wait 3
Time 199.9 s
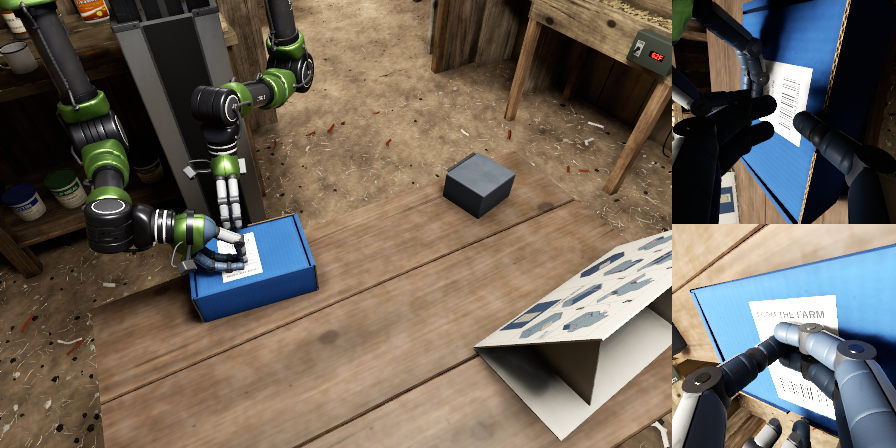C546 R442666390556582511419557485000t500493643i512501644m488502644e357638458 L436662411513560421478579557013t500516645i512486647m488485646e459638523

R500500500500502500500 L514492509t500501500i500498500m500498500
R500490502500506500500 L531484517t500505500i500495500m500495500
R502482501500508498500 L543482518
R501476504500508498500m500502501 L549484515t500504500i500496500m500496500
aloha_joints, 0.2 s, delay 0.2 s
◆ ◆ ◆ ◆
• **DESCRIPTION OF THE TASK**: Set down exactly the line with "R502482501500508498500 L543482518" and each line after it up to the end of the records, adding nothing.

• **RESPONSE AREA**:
R502482501500508498500 L543482518
R501476504500508498500m500502501 L549484515t500504500i500496500m500496500
aloha_joints, 0.2 s, delay 0.2 s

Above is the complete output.